バイト代に惹かれて治験に協力したのはおれだし、少し若くなる効果があると聞いてもいた。完成したらそりゃ売れるだろうな、とのんきに考えたことも覚えている。
実際はじめはそう気にしなかったのだ。少し服が緩くなったかな、程度で別になにをするというでもないニートの身。猫を構うのも部屋の隅で膝を抱えるのもなんの不自由もない。サイズアウトした服をひっぱりだして着て、あら懐かしいわね、なんて親に目を細められるのも面映ゆかったけれど嫌じゃなかった。
最初に眉をひそめたのはトド松だっただろうか。一松兄さんまだ縮むの。問われた時にはおれ一人だけ、あからさまに背が低かった。もうちょっと大きくないとバットには物足りないね! 明るく言い放った十四松の表情は声ほど明朗なものではなかった。

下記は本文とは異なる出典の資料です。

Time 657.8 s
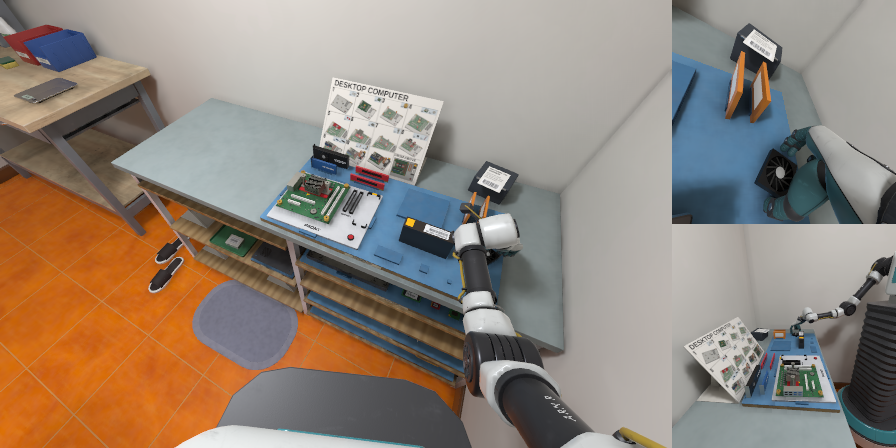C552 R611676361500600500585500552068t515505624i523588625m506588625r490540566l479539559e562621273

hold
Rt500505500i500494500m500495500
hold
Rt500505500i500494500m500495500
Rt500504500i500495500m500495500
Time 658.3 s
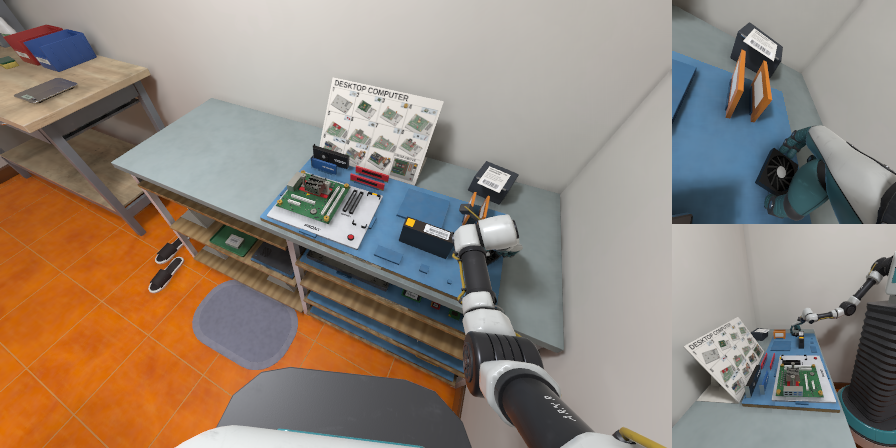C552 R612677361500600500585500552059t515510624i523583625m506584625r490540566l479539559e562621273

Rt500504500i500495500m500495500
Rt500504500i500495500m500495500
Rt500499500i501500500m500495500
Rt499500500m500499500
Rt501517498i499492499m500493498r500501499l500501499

どんどん若返っていく身体。さすがに危機感を抱いて博士の元に駆けこめば、ホエホエとのんきに「キミが大人に戻りたいと心底願えばすぐに戻るダス」なんて役立たないコメントしか残しやがらない。え、すでに結構切実ですけど? このままじゃ松代の腹の中に返るしかないのに当人からは「この年になって嫌よそんなの」ってお断りされてんですけど? え、つまり無……赤ん坊の前って腹の中にいなかったら無、つーか死、では。
まあおれに任せなよ、と鼻の下をこすった長男が連れていったのはパチンコ屋。大人に戻んなきゃここ入れないよ、楽しいよ~ってまあそりゃそうだけど。チョロ松はビデオ屋の18禁コーナーの前、十四松はタバコを差し出して。ねえおまえら兄弟で似すぎでしょ。思考回路が同じにも程がある。トド松だけは毛色が違って、ご近所から松代コネクションで集められた子供服から妙にかわいらしいものを着せつけ、大人に戻らないと着せ替え人形にされるんだからねと一言。

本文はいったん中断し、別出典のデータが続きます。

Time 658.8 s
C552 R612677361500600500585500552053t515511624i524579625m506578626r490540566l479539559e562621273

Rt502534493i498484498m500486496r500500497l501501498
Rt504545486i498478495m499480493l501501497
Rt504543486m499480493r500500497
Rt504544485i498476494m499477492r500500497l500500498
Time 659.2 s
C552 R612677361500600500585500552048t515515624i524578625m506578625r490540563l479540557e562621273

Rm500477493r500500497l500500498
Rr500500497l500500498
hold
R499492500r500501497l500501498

見事に戻らないおれに飽きたのか諦めたのか、ひととおり騒いだら普段と変わらぬ日常に戻ったのはありがたいんだかなんなんだか。戻らないんだから構われても困るしがっかりされたくはないんだけど、あんまりにも常通りでもさみしいとか本当おれってゴミクズ。どうしようもない。
そう、ゴミクズなんだよ。皆がそれなりに色々考えて元に戻そうとしてくれてたのに、無駄だろうなって思ってたくらいに。
デカパン博士は心底願えばと言った。もちろん大人の姿に戻りたいしこのままどんどん若返って死ぬのは怖い。だけど心底、今すぐにも大人に戻りたいかと問われれば……否と言ってしまうかもしれない。
いや、もちろん戻りたい。戻りたいんだけどあと少しはこのままでって言うかこう、もうちょっと小さくなってもいいよねとか。つい。ちょっとだけ、ほらあの、魔がさしたとかそういう関係で。あるじゃん。あるでしょそういうこと。ちゃんとわかってるんだよ正しい道はここって。ただちょこっと、ほんの一歩だけあっちの通りのぞこうみたいなそういう。

だって子供の姿だとめっちゃくちゃ簡単に甘えられるんだよクソ松に!!!!!

中身は変わってないって知ってるくせに、頭カラッポだからちょっと甘えたらほいほい奢ってくれるし。カラ松兄さんお願い、とか言えば買物でもなんでも面倒な事全部代わってくれる。膝叩いてここにおいでって言うし寝るときはトントンしてくれるし危ないからって外じゃ手つなぐしあーんとかも躊躇せずしてさ。子供の姿だから目に優しいのかな、兄弟も違和感持たずスルーだからなんの遠慮もない。こないだなんて怖い夢見たって夜中訴えたら顔に胸むぎゅって押しつけてきてさ、こわくないこわくないってもにょもにょ寝言まじりで言ってんの。とりあえず深呼吸するじゃん。唇とがらせて魅惑の突起にぶつからないかなって探索するでしょ。くすぐったいって離されたから諦めたけどさ、そういうあれやこれや、全部おれが子供の姿だからなんだよ。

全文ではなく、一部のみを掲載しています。